Low energy is one of the key design goals of the current embedded systems for multimedia applications. Typically the core of such systems are Very Long Instruction Word (VLIW) processors However, power analysis of such processors indicates that a significant amount of power is consumed in the on-chip instruction memory hierarchy. Loop buffering is an effective scheme to reduce energy consumption in the instruction memory hierarchy.

Our Contribution in Software Controlled Loop Buffers

The most energy efficient way to manage these loop buffers is through the compiler. The compiler should be responsible for mapping the appropriate parts of the application onto these L0 buffers.
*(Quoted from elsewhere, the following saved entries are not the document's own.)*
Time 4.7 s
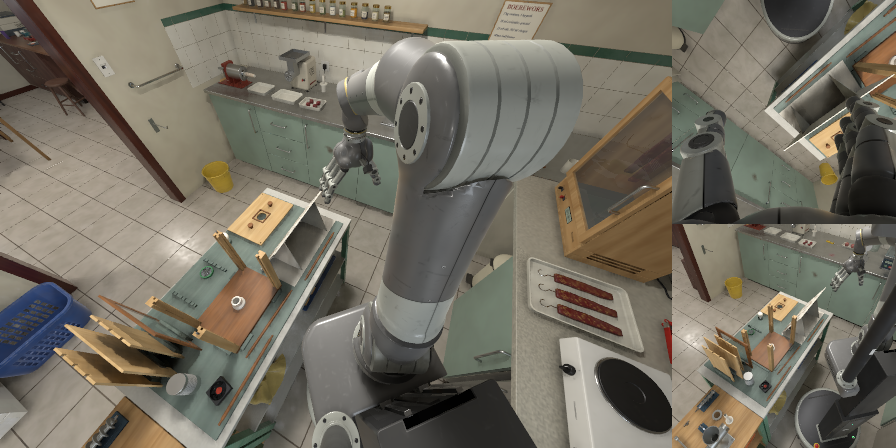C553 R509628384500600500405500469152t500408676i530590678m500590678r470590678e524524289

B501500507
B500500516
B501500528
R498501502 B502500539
We have extended the compiler to better support loop buffers in two ways:

Mapping Exploration

Since the loop buffer is software controlled, the compiler is responsible to use it effectively. We propose a mapping algorithm to find the optimal use of the loop buffer for a certain application  

Loop Transformations

We proposed loop transformations to increase the amount of loops that can be mapped onto the loop buffer. Examples of loop transformations are:

  1. loop peeling: A small number of iterations are removed from the beginning or the end of the loop. This way a conditional, testing on the loop counter can possibly be removed, resulting in a smaller loop body.

  2. factorization: Often the core of multimedia code is written as multiple similar phases. Each of these phases contains (almost) the same code. If you can share the common code in a function, you only have to load it once into the loop buffer.

  3. loop unrolling + software pipelining: Loop unrolling will increase the ILP but also the code size. By combining loop unrolling with software pipelining we are able to make a trade off.

  4. loop splitting: By splitting the body of a loop and creating two separate loops executed one after the other, we reduce the size requirements of the loop buffer.



Tom Vander Aa -- 2003-08-19